Au niveau international, il est crucial de renforcer les mécanismes de financement et d'assistance technique pour aider les pays en développement, qui concentreront 70% des besoins d'investissements, à réaliser leur transition énergétique. Les banques de développement, les fonds climat comme le Fonds vert et le Fonds pour l'adaptation, ainsi que l'aide publique au développement, ont un rôle majeur à jouer pour attirer les financements privés via des montages de blended finance.

"Nous devons mobiliser des financements à grande échelle et les orienter vers les pays et les communautés qui en ont le plus besoin. C'est une question de solidarité internationale et d'efficacité dans la lutte contre le changement climatique."

Bruno Le Maire, ministre de l'Économie

L'alignement des flux financiers internationaux avec l'Accord de Paris est aussi un enjeu clé. Cela implique de verdir les portefeuilles des investisseurs, de développer la finance durable avec des standards et des labels robustes, d'intégrer les risques climatiques, d'adopter des stratégies de désinvestissement des énergies fossiles, etc.

En définitive, seule une action concertée des Etats, des institutions financières publiques et privées, et de la société civile, permettra de relever le défi titanesque du financement de la transition énergétique. C'est tout l'enjeu des discussions internationales, notamment dans le cadre de la COP climat.

Synthèse : financer efficacement la transition énergétique

Pour combler le déficit de financement et atteindre les objectifs climatiques, la mobilisation de capitaux publics et privés est indispensable. Le financement mixte, les incitations et la coordination internationale des stratégies d'investissement sont des leviers clés. La transition énergétique offre aussi des opportunités économiques et sociales à saisir. Une action rapide et concertée est nécessaire pour relever ce défi mondial.

Questions en rapport avec le sujet

Comment financer la transition écologique ? Les fonds nationaux permettent d'accélérer la transition énergétique en finançant différentes étapes, de la recherche à l'industrialisation, via des programmes dédiés comme le Fonds Chaleur renouvelable, le Fonds Économie circulaire et le Fonds Air-mobilité.
Comment financer la transition écologique ? L'Union européenne vise une économie durable, à faibles émissions de carbone et utilisant efficacement les ressources.

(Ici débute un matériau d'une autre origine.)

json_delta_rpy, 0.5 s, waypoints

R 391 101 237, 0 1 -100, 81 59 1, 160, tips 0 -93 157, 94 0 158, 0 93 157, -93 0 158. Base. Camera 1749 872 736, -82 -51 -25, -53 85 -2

Elle représente avec ses États membres le principal bailleur mondial de fonds dans la lutte contre les changements climatiques.
Quel type de prêt concerne la transition énergétique ? Le prêt Eco-Energie de Bpifrance aide les entreprises à financer leurs projets pour la transition écologique et énergétique.
Quelles sont les aides de l'Agence de l'environnement et de la maîtrise de l'énergie (Ademe) ? L'Ademe propose diverses aides financières et accompagnements techniques pour les particuliers, professionnels et collectivités dans les domaines des économies d'énergie, des énergies renouvelables, de la qualité de l'air, de l'économie circulaire, etc.